Petro has proposed ambitious pension, tax, health and agriculture reforms and changes to the way Colombia fights drug cartels and other armed groups.

A voter casts his ballot in Bogotá on Sunday. (Guillermo Legaria/Getty Images)

He got 40 percent of the vote during last month’s elections and Hernandez 28 percent, but the difference quickly narrowed as Hernandez began to attract so-called anti-Petrista voters.

Petro will find it difficult to keep his promises as he does not have a majority in Congress, which is key to carrying out the reforms.
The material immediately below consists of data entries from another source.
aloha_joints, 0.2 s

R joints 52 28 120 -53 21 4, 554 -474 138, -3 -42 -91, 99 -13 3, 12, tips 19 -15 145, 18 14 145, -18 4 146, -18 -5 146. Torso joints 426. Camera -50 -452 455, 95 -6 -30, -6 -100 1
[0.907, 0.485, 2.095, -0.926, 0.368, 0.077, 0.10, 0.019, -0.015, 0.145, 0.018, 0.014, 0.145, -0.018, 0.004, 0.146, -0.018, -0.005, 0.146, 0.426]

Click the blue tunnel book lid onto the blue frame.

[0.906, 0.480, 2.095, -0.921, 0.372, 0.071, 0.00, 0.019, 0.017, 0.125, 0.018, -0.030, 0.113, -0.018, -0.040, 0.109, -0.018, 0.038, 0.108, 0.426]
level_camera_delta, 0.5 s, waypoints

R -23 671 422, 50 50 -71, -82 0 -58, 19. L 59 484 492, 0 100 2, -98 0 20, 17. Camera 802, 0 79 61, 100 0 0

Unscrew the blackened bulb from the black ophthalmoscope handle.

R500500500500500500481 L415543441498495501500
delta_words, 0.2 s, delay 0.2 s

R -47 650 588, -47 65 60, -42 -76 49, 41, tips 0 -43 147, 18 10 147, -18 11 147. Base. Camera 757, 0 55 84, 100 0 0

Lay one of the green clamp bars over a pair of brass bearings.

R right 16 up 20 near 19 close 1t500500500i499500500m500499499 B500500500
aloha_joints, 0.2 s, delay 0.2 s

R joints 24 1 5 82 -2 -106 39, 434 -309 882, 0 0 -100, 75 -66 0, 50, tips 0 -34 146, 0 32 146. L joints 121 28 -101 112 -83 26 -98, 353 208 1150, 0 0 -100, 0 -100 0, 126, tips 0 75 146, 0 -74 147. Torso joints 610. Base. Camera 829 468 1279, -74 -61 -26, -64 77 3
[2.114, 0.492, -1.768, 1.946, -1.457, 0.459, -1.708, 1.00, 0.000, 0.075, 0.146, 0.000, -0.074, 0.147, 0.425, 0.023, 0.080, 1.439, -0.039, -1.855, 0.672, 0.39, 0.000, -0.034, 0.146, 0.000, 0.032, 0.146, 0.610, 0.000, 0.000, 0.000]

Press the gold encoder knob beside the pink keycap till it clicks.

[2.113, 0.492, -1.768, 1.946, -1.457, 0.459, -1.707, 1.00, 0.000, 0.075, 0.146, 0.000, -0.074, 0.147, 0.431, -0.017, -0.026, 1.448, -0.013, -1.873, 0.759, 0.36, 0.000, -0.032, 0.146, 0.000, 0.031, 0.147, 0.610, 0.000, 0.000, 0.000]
In the last legislative elections, Petro’s political movement won 20 seats in the Senate, a plurality, but would still have to make concessions in negotiations with other parties.

Hernández, who made his fortune in real estate, is not affiliated with any major political party and has rejected alliances. His austere campaign, carried out mainly on TikTok and other social media platforms, was self-financed and based mainly on the fight against corruption, which he blames for poverty and the loss of state resources that could be used for social programs.

Presidential candidate Rodolfo Hernández leaves after casting his vote at a polling station in Bucaramanga on Sunday. (Santiago Arcos/Reuters)

Hernandez resurfaced late in the first-round campaign, beating more conventional candidates and surprising many when he finished second. He has faced controversy, such as saying that he admired Adolf Hitler before apologizing and saying that he was referring to Albert Einstein.

Polls say most Colombians believe the country is headed in the wrong direction and disapprove of Duque, who was ineligible to seek re-election. The pandemic set back the country’s anti-poverty efforts by at least a decade. Official figures show that 39 percent of Colombians lived on less than US$89 a month last year.

The rejection of politics as usual “is a reflection that people are fed up with the same old people,” said Nataly Amezquita, a 26-year-old civil engineer who hopes to vote. “We have to generate greater social change. A lot of people in the country are not in the best condition.”

People look at a screen showing the preliminary results of the elections in Medellin on Sunday. (Joaquin Sarmiento/AFP/Getty Images)

But even the two outside candidates left her cold. She said that she would cast a blank vote: “I don’t like either of the two candidates… I don’t think either of them is a good person.”

Silvia Otero Bahamon, professor of Political Science at the Universidad del Rosario, said that although both candidates are populists who “have an ideology based on the division between the corrupt elite and the people,” each sees their fight against the establishment differently. .

“Petro relates to the poor, the ethnic and cultural minorities of the most peripheral regions of the nation,” Otero said, while Hernández’s supporters “are the people who have been defrauded by politics and corruption. It is a community looser, that the candidate arrives directly through social networks”.

Many voters based their decision on what they don’t want, rather than what they do want.

“Many people said: ‘I don’t care who is against Petro, I am going to vote for whoever represents the other candidate, no matter who that person is,'” said Silvana Amaya, a senior analyst at firm Control. Risks. “That also works the other way around. Rodolfo has been portrayed as this crazy old man, communication genius and flamboyant character (so) that some people say: ‘I don’t care who I have to vote for, but I don’t want him to be my president.’